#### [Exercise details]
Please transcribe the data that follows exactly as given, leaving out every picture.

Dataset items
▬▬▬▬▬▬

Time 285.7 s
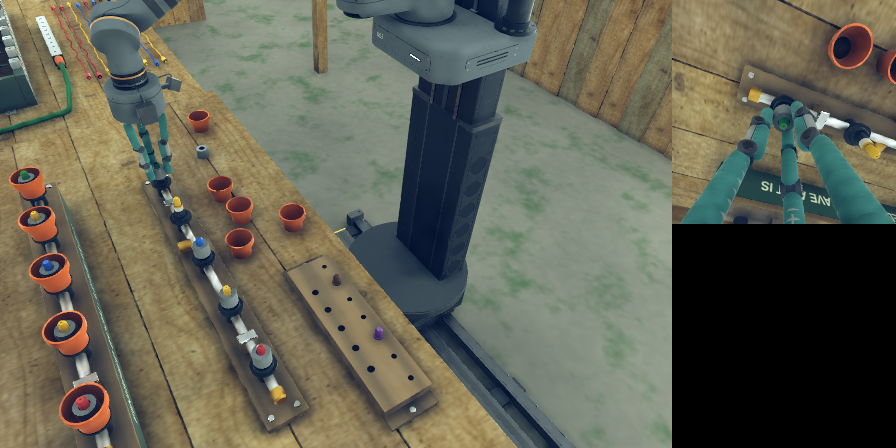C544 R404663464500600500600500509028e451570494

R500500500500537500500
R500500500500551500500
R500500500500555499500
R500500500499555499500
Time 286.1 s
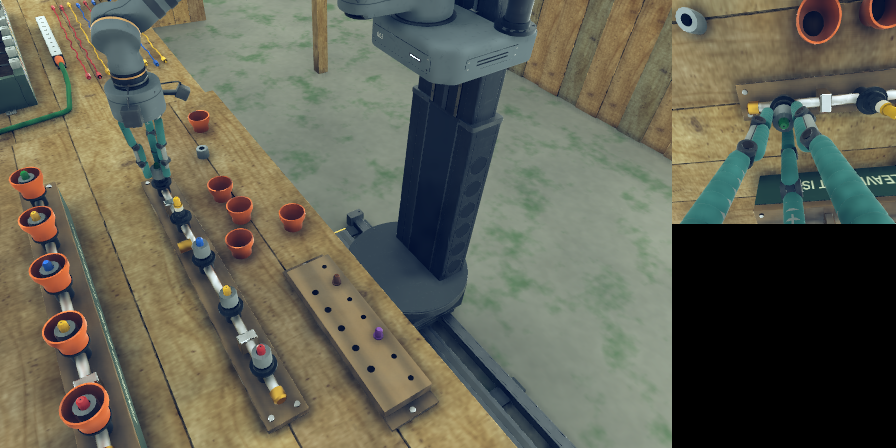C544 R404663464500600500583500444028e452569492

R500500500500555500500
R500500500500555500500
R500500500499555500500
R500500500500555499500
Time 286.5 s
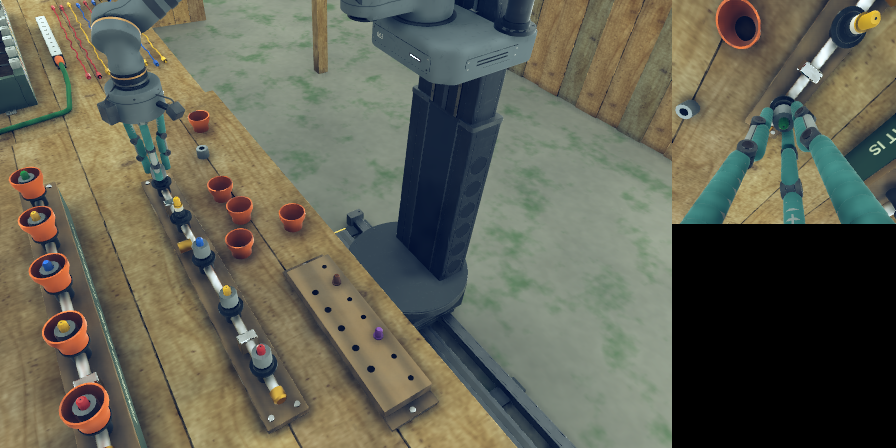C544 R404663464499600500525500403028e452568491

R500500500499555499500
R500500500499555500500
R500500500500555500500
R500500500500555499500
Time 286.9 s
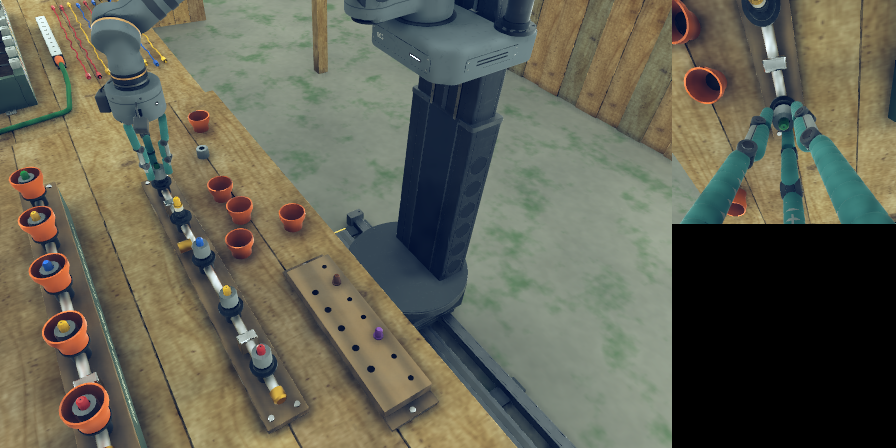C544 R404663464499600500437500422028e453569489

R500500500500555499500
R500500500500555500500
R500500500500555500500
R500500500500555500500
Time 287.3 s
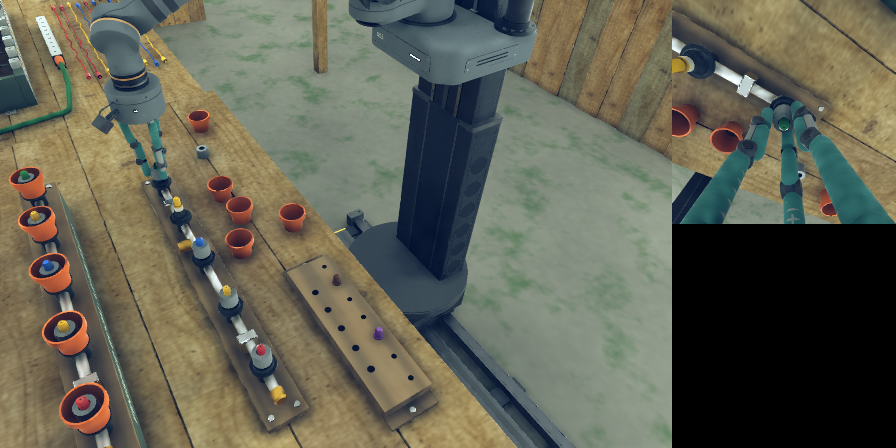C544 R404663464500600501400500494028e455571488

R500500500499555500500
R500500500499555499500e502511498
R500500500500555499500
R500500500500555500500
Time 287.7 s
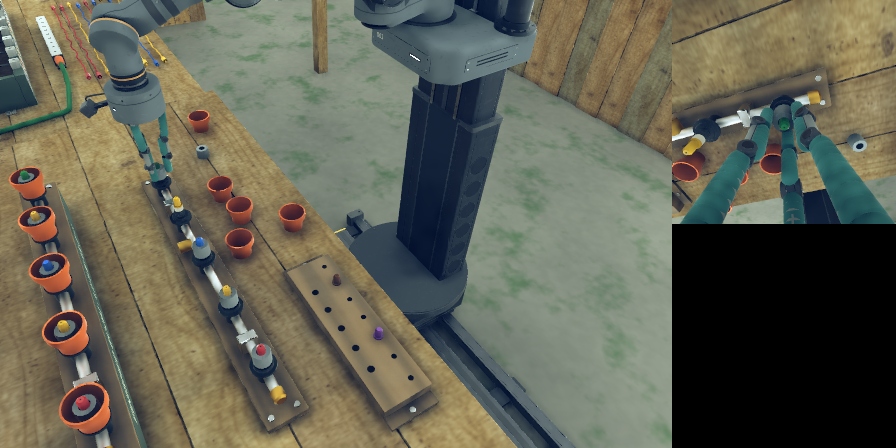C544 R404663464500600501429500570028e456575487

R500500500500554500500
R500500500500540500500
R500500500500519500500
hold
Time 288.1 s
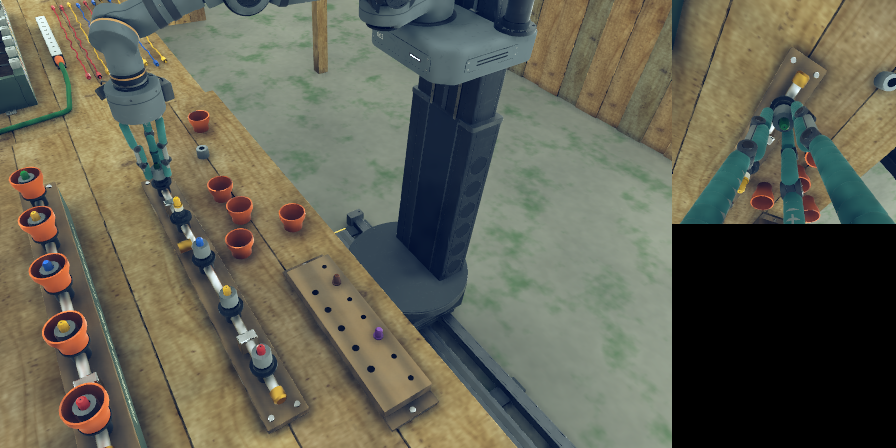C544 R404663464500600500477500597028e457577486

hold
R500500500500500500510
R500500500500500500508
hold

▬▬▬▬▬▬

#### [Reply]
Time 285.7 s
C544 R404663464500600500600500509028e451570494

R500500500500537500500
R500500500500551500500
R500500500500555499500
R500500500499555499500
Time 286.1 s
C544 R404663464500600500583500444028e452569492

R500500500500555500500
R500500500500555500500
R500500500499555500500
R500500500500555499500
Time 286.5 s
C544 R404663464499600500525500403028e452568491

R500500500499555499500
R500500500499555500500
R500500500500555500500
R500500500500555499500
Time 286.9 s
C544 R404663464499600500437500422028e453569489

R500500500500555499500
R500500500500555500500
R500500500500555500500
R500500500500555500500
Time 287.3 s
C544 R404663464500600501400500494028e455571488

R500500500499555500500
R500500500499555499500e502511498
R500500500500555499500
R500500500500555500500
Time 287.7 s
C544 R404663464500600501429500570028e456575487

R500500500500554500500
R500500500500540500500
R500500500500519500500
hold
Time 288.1 s
C544 R404663464500600500477500597028e457577486

hold
R500500500500500500510
R500500500500500500508
hold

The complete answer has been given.